Publicado em 05 Abr, 2026 às 14h20

Após a queda de um caça no Irã, EUA afirmam ter resgatado pilotos em operação complexa, enquanto Teerã divulga destroços e contesta a versão americana.

 EUA dizem resgatado pilotos Irã queda caça; Teerã contesta aeronaves abatidas
Governo iraniano reage com imagens de destroços

O conflito entre Estados Unidos e Irã avançou para além do confronto militar direto e passou a incorporar uma disputa intensa de narrativas. O episódio mais recente, cercado de versões conflitantes, envolve a queda de um caça americano em território iraniano e a subsequente operação de resgate de seus tripulantes.

O presidente Donald Trump afirmou neste domingo (5) que as Forças Armadas americanas conseguiram resgatar dois militares de um caça F-15 abatido dentro do Irã. Segundo ele, a operação foi “uma das mais ousadas da história” e envolveu dezenas de aeronaves, além de forças especiais e apoio de inteligência.

De acordo com autoridades americanas, os dois tripulantes se ejetaram após o avião ser atingido. O primeiro piloto foi localizado e resgatado poucas horas depois. Já o segundo, um oficial de sistemas de armas, permaneceu desaparecido por mais de um dia em uma região montanhosa, a cerca de 2.100 metros de altitude, enquanto forças iranianas realizavam buscas intensivas.

Isolado em território hostil, ferido e com recursos limitados, apenas uma pistola, rádio e transmissor de localização, o militar adotou estratégias de evasão para evitar ser capturado. Ele manteve comunicação intermitente com as equipes americanas, evitando emitir sinais constantes que pudessem ser rastreados.
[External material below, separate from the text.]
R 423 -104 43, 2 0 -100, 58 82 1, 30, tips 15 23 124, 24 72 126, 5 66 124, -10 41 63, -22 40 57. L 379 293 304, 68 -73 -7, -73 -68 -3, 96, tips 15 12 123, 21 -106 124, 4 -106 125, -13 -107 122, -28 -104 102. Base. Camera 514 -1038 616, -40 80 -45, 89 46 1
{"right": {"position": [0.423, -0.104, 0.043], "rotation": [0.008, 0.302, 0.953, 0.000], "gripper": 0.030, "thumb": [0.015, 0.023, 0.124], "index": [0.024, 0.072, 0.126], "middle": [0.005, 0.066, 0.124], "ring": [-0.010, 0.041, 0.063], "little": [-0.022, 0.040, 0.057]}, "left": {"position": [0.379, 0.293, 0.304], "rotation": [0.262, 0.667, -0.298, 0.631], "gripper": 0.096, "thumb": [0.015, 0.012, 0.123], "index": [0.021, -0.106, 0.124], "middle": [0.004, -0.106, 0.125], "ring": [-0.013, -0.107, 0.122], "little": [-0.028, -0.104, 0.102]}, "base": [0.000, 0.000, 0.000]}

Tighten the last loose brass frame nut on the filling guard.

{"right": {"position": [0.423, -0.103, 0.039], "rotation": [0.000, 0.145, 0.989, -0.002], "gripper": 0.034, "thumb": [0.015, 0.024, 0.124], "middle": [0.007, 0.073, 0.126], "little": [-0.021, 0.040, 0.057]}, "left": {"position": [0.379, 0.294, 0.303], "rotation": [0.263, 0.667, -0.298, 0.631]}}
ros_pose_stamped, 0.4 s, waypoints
A operação de busca mobilizou centenas de agentes, incluindo comandos de elite e equipes da CIA. Estratégias de desinformação também foram utilizadas para confundir as forças iranianas, como a disseminação de pistas falsas sobre a localização do militar.
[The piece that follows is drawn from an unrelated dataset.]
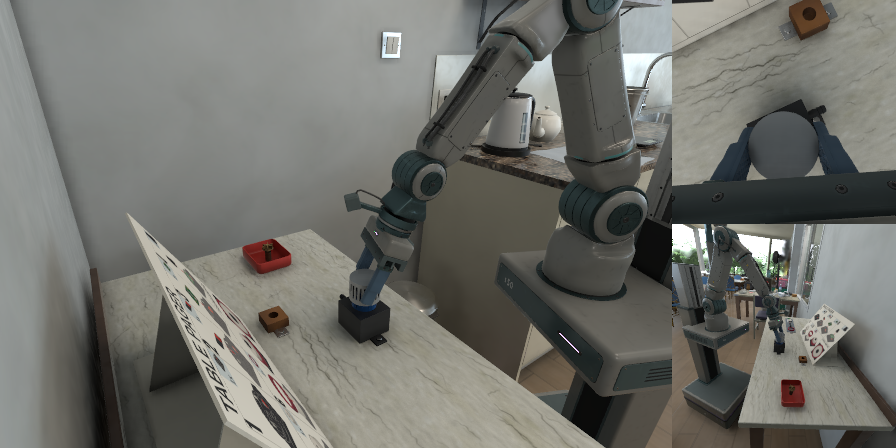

O resgate final teria ocorrido durante a noite, com helicópteros de operações especiais avançando até a área enquanto aeronaves lançavam bombas para garantir cobertura. Apesar do alto risco, autoridades americanas afirmam que não houve mortes entre seus militares e que o piloto ferido deve se recuperar. Durante a operação, no entanto, duas aeronaves de transporte teriam sido danificadas e destruídas no solo para evitar captura.
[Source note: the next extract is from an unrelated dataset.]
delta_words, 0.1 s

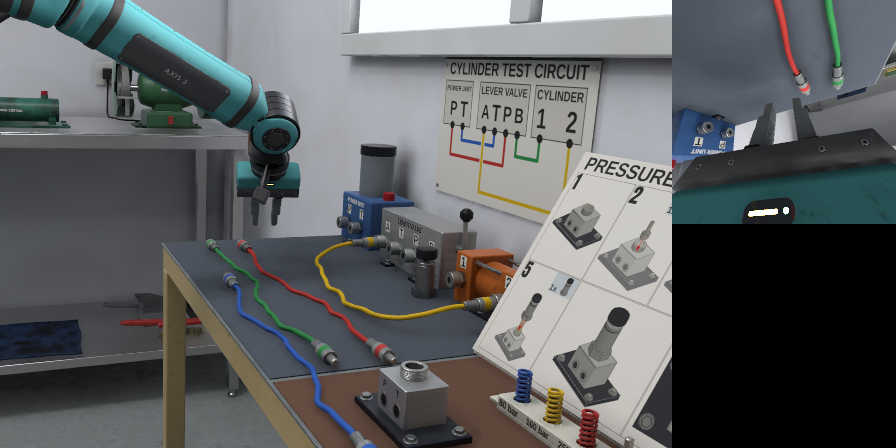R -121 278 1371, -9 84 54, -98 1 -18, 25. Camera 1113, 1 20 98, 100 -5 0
Em sua rede Truth Social, Trump afirmou que o resgate ocorreu após horas de operação dentro do território iraniano e classificou a missão como “milagrosa”, além de sustentar que os EUA alcançaram “superioridade aérea esmagadora” sobre o Irã.

A versão, contudo, é contestada por Teerã. A agência estatal iraniana Tasnim divulgou imagens de destroços que, segundo autoridades locais, seriam de aeronaves americanas abatidas durante a tentativa de resgate. Entre os equipamentos citados estão dois helicópteros Black Hawk e um avião de transporte C-130.

O porta-voz do comando das Forças Armadas iranianas afirmou que a operação americana foi frustrada no sul da província de Isfahan e classificou o episódio como mais uma derrota dos Estados Unidos. Segundo o governo iraniano, as ações militares conseguiram impedir o sucesso da missão em parte, além de impor perdas materiais aos americanos.

As alegações, no entanto, não foram confirmadas de forma independente por veículos internacionais, o que amplia a incerteza em torno do episódio.

Ao comparar o caso com a operação Eagle Claw, realizada em 1980, autoridades iranianas reforçaram o peso simbólico do confronto. Na ocasião, os Estados Unidos tentaram resgatar 52 reféns mantidos na embaixada americana em Teerã, mas a missão fracassou após falhas técnicas e condições adversas, resultando na morte de oito militares americanos antes mesmo de chegarem à capital.

O episódio atual ocorre em meio à escalada do conflito iniciado no fim de fevereiro e evidencia não apenas o risco das operações militares em território iraniano, mas também a centralidade da guerra de informação. Sem comprovação independente das versões apresentadas, Estados Unidos e Irã disputam não só o campo de batalha, mas também a narrativa global sobre os acontecimentos.

Entre declarações oficiais, imagens divulgadas e lacunas de verificação, o resgate dos pilotos se torna mais um capítulo de um conflito em que a informação, assim como o poder militar, passou a ser um ativo estratégico.